Although the exact pathophysiology of NDPH remains unclear, previous studies have shown that it can be associated with recent history of infection, surgery, trauma, stressful events or it can be completely spontaneous. ^{Reference Rozen2} Rozen and Swidan proposed that NDPH might be related to the release of proinflammatory cytokines resulting in central nervous system inflammation. ^{Reference Rozen and Swidan3} It may also be related to a hypersensitized state that was set off from an inciting event. The response to NB in patients with NDPH has been previously reported, however no guidance has been provided from previous literature on the details and who is appropriate and suitable to receive NB as a treatment for NDPH.

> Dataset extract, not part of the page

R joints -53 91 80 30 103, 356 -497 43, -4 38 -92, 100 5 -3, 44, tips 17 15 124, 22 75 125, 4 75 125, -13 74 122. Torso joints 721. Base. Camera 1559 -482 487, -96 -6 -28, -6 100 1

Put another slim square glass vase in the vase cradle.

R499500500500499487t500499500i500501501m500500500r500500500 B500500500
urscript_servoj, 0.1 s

Robbin et al. identified 23 NDPH patients who received NB (bupivacaine) in painful areas that demonstrated improvement with headache severity. It provided a 60% acute response, consistent with at least one-day decrease in pain intensity. ^{Reference Robbins, Grosberg, Napchan, Crystal and Lipton4} However, no information was reported on how long the NB lasted and where the painful areas were. The painful areas may be reflective of the nerve distributions that are amenable to nerve blockade.

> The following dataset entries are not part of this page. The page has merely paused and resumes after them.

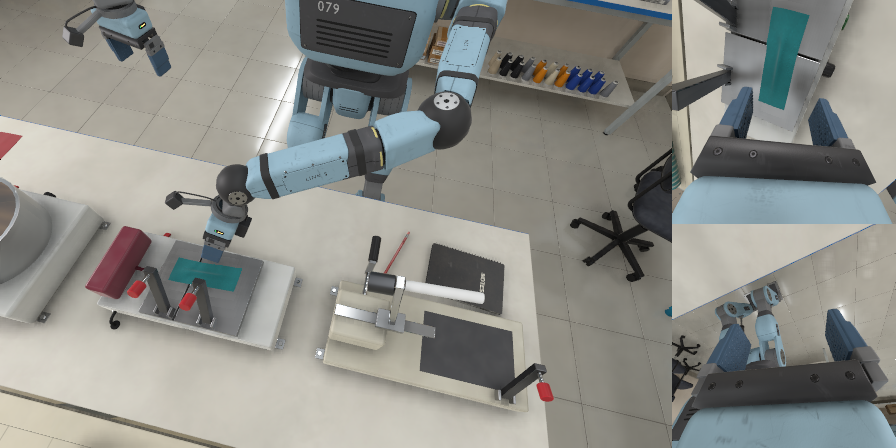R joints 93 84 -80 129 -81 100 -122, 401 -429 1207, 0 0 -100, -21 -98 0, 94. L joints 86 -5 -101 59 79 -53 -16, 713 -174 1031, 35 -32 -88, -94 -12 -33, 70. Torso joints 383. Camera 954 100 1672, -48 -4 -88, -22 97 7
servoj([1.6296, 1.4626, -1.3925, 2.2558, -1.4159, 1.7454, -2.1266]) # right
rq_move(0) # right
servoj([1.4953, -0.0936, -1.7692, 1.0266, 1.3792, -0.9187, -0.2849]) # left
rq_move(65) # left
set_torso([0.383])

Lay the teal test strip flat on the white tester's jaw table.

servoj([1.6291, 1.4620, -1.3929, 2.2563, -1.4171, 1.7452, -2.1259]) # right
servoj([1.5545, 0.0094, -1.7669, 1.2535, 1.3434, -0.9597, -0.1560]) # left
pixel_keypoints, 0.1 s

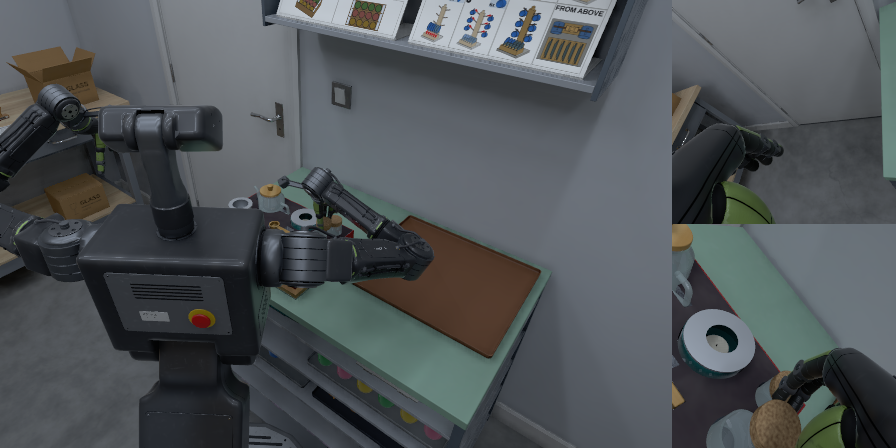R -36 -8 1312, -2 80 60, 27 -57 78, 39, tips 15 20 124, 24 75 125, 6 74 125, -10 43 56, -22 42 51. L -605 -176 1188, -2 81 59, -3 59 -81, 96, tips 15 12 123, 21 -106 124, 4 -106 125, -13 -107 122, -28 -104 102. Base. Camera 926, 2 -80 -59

Puledda et al. found that among 22 children and adolescents with NDPH, 13 (59%) showed improvement after receiving greater occipital NB with a combination of 1% lidocaine and methylprednisolone. Additionally, 2 patients experienced sustained relief for over 3 months. Methylprednisolone and lidocaine were mixed, and no patients received local anesthetics alone. ^{Reference Puledda, Goadsby and Prabhakar5} It is unknown if the percentage response may be greater than 59% if other nerves were blocked.

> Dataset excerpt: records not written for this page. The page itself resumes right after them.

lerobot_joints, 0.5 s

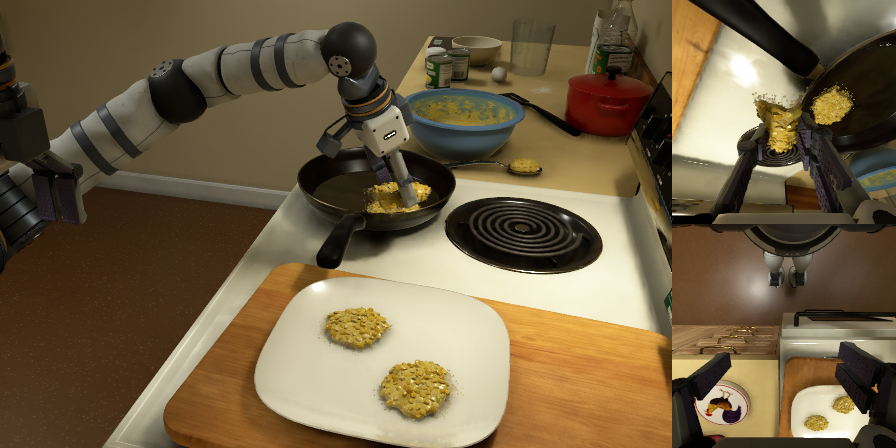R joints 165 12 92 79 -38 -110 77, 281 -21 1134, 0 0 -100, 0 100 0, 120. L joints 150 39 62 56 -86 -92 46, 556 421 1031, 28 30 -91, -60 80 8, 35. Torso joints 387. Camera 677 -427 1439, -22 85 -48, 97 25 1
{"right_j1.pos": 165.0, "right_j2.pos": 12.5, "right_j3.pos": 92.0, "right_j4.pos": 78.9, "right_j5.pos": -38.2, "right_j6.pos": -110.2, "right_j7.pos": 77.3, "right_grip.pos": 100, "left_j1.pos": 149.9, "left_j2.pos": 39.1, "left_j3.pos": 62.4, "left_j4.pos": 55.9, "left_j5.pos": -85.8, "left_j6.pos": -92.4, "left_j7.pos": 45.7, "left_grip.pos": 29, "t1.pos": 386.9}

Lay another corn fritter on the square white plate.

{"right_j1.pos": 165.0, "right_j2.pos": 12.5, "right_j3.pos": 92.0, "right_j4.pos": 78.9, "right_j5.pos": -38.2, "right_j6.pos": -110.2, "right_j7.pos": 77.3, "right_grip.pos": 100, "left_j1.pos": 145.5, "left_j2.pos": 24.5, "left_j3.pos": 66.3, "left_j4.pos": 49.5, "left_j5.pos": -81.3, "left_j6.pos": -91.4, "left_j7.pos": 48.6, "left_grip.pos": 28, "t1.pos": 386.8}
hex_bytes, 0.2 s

In this case, bilateral NB to the greater, lesser, auriculotemporal, supraorbita, and supratrochlear nerves was suggested based on the pain pattern, and the response was dramatic. The positive response to NB was sustained, and the presence of wearing off before the next treatment suggests ongoing NB benefit. However, the duration of the analgesic effect from NB remains unpredictable. It could be hypothesized that following the pain pattern with NB injection can potentially be a treatment option for NDPH. By targeting the afferent transmission from the peripheral nerves (broader location and targeting more peripheral inputs if the exam is suggestive), it may contribute to a more adequate decrease in the afferent transmission to the dorsal root ganglion in the trigeminocervical complex (TCC) in the brainstem and upper cervical spine. Thus, it will decrease the projection from the TCC to the thalamus, from which thalamocortical neurons relay sensory information to multiple cortical areas, causing multiple features such as headache, photophobia, phonophobia and nausea. By modulating the afferent transmission from the peripheral nerves, it may contribute to decreasing trigeminal activation and reducing the risk of central sensitization and chronic pain. The inadequate response to the initial bilateral greater and lesser occipital NB may be related to inadequate peripheral afferent transmission blockade.

The advantage of NB lies in its tolerability and side effect profile. The use of NB can minimize the risk of developing medication overuse headache, which is often comorbid in NDPH patients. A clue to predict response to NB may be elicited during examination based on tenderness upon palpation in the nerve distribution (for example: greater and lesser occipital, auriculotemporal, supraorbital and supratrochlear nerves). Hence, local tenderness as a selection criterion should be considered in future trials. There are still many uncertainties beyond the location of peripheral NB, including the type of local anesthetics used (longer-acting vs. shorter-acting) and whether steroids are included. This is not a well-published area, and most studies are heterogeneous. Larger trials should be conducted to evaluate the efficacy of NB in NDPH patients.